AED's Available in Assisted Living Community?

Nurses LPN/LVN

Published

Specializes in Emergency, LTC.

I just completed my ACLS class today and had to go to work immediately after. I work in an Assisted Living Community that has about 200 apartments, 1/2 at least are Independent Residents.

I was all pumped up and feeling great after passing the class and getting my card and when I got there, I asked the front desk about if we had any AED's in the building.

(I'm a little ashamed I've been working there for a while now and really didn't think about it. I guess I assumed we had one?)

Well the front desk directed me to the maintenance manager and he said we didn't have any! I was totally dumbfounded!! I proceeded to speak to the Executive Director in her office and she really had no excuse why we shouldn't have one.

So I'm going to attend a monthly safety meeting on Thursday and plead my case as to why we should have at least ONE AED available to our senior community. This will make its way to corporate and hopefully I'm convincing enough...

What are your thoughts? Obviously its not mandated by law, but I mean jeez, if McDonalds has AED's why shouldn't a community who primarily serves seniors (60+) have them???

-emerjensee

I worked in an AL facility that did have AEDs. One in the front part where the independent seniors lived and one in the AL section. I am really surprised that they don't have any where you are. You'd think that it would be a issue that state would bring up during an inspection.

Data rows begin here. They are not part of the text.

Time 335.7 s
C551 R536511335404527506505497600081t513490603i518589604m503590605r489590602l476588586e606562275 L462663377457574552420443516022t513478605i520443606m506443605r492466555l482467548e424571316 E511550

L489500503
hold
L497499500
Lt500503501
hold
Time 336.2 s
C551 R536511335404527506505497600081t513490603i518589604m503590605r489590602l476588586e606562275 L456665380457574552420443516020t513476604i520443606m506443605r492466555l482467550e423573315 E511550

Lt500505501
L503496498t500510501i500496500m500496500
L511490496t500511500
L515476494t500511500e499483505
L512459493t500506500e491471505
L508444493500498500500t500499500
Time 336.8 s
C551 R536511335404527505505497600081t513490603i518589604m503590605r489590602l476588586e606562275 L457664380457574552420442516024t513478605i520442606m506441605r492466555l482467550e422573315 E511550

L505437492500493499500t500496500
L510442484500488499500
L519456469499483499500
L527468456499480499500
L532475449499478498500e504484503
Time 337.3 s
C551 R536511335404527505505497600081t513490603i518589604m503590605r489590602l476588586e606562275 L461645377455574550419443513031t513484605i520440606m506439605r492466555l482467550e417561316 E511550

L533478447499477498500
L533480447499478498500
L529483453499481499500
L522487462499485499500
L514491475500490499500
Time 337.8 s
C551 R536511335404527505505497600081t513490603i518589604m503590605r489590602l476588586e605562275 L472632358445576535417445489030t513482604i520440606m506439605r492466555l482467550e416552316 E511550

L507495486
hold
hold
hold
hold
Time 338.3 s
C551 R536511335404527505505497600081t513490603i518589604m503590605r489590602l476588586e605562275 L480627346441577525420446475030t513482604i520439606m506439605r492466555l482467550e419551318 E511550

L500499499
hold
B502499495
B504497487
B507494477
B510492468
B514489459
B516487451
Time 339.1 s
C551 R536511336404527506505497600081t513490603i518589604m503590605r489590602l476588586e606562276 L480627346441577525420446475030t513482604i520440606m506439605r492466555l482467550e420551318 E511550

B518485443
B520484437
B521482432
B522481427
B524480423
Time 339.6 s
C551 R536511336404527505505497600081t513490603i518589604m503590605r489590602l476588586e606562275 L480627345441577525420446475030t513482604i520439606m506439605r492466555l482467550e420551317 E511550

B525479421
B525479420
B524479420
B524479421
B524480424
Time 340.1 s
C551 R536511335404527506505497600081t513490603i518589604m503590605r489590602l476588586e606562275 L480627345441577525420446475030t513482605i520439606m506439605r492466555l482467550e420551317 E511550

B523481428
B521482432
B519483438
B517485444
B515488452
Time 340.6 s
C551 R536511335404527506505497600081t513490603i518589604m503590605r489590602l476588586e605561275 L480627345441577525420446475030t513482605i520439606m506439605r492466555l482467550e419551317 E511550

Specializes in Emergency Department.

One thing to remember is that Assisted-Living Communities might be considered a medical facility. That might cause AED's to be considered a medical device that requires a physician's order to use. In the normal community, AED's are considered Good Samaritan devices, and the lay public can use them with the same legal liability that they would suffer when performing CPR when indicated. I personally am a big fan of the AED, they work exactly when they are supposed to because of the computer programs that distinguish very quickly shockable rhythms. And they work amazingly well for what they're supposed to.

Specializes in retired LTC.

You put an AED in a healthcare facility, and there will be an expectation that staff will be trained to use it. So there is that consideration.

Also, there has to be easy, central accessability. Where will it be set up???

In an emergency, who brings it to the scene?